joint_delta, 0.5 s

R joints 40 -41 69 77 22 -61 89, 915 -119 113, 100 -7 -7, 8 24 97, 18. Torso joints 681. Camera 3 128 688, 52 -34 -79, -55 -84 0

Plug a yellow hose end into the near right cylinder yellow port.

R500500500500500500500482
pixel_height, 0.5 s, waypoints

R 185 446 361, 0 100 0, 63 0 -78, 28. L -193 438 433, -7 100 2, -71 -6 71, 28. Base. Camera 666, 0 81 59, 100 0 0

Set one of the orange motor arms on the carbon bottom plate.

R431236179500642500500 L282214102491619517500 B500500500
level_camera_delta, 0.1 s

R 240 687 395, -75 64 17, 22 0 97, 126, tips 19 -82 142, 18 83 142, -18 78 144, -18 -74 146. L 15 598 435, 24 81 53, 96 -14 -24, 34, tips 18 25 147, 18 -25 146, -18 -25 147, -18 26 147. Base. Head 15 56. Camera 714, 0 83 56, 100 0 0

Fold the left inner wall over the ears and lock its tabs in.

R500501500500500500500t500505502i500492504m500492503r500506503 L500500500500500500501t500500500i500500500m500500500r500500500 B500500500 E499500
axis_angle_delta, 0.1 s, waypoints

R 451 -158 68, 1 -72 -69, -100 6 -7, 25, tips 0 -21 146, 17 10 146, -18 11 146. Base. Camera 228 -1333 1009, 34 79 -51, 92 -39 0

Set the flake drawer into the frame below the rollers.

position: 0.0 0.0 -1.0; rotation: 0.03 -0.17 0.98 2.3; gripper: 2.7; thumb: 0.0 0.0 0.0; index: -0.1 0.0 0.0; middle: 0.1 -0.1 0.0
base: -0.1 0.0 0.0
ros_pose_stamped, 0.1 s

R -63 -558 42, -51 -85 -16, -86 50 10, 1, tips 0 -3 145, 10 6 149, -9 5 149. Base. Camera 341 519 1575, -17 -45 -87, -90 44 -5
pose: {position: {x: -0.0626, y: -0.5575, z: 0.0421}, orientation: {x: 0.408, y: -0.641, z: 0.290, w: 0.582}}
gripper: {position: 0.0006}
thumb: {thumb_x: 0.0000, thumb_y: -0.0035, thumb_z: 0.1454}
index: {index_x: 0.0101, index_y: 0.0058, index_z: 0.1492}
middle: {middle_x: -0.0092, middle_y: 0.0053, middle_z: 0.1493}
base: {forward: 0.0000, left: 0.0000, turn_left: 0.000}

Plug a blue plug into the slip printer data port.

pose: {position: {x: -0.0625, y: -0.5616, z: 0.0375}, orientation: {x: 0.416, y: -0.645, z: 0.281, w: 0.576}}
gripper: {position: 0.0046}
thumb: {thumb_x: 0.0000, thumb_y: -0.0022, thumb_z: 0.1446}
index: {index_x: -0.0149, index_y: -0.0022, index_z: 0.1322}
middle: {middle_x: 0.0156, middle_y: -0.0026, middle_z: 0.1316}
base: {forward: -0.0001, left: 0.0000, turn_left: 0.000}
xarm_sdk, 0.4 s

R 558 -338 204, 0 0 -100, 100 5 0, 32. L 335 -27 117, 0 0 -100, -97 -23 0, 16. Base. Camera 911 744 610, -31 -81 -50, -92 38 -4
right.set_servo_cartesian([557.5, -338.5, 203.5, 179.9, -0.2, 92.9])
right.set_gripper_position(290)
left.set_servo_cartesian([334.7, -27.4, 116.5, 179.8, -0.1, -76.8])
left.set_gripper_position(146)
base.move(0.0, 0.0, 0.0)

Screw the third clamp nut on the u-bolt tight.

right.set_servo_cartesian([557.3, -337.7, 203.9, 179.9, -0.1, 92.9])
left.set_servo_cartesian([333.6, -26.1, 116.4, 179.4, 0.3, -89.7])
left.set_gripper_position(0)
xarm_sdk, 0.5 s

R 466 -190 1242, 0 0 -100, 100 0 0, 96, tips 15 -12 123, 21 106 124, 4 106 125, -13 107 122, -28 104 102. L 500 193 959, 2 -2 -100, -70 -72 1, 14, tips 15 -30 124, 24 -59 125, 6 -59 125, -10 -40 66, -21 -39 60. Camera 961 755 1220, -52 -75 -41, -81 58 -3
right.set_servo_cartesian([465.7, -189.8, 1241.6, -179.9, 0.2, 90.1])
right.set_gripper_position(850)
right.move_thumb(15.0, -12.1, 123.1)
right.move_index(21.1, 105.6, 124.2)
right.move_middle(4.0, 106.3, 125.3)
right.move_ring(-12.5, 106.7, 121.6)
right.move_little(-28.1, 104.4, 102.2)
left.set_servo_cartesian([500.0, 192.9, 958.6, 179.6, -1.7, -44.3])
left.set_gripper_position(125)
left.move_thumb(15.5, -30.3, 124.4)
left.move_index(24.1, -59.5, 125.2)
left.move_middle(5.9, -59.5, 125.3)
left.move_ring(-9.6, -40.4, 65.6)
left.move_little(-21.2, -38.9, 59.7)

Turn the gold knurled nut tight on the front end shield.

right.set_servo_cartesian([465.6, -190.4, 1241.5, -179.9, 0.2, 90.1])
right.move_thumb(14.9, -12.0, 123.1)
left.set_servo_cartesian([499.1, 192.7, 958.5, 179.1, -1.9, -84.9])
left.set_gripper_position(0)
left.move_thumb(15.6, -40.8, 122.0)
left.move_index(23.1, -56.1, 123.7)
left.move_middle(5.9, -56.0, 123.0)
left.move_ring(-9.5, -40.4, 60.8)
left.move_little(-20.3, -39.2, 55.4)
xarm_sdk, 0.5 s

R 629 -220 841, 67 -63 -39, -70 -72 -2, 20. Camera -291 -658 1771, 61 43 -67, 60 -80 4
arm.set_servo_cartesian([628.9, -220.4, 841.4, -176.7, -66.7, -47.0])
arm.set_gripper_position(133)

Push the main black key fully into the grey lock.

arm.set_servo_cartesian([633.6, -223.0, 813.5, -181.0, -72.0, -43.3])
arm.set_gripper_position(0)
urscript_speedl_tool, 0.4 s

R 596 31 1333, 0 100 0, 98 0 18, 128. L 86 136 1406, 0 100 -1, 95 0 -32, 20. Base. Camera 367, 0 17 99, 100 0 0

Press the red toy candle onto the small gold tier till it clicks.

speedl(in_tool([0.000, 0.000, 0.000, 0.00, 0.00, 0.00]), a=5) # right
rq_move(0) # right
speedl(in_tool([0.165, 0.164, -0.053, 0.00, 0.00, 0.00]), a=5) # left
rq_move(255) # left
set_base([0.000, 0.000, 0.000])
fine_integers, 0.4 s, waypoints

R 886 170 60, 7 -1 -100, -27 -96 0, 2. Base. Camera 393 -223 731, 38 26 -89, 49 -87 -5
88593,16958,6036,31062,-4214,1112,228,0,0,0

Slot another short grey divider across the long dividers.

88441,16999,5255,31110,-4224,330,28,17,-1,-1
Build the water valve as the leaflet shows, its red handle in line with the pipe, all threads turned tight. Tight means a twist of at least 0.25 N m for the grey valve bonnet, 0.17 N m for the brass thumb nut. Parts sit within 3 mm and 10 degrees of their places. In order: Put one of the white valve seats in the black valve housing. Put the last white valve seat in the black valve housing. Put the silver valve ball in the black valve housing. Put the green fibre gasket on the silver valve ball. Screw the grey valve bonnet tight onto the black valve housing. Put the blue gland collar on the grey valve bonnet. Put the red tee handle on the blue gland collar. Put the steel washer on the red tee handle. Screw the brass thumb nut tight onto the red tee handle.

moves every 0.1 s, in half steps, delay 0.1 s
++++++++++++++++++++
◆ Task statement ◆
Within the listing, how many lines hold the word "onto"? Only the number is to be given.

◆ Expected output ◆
2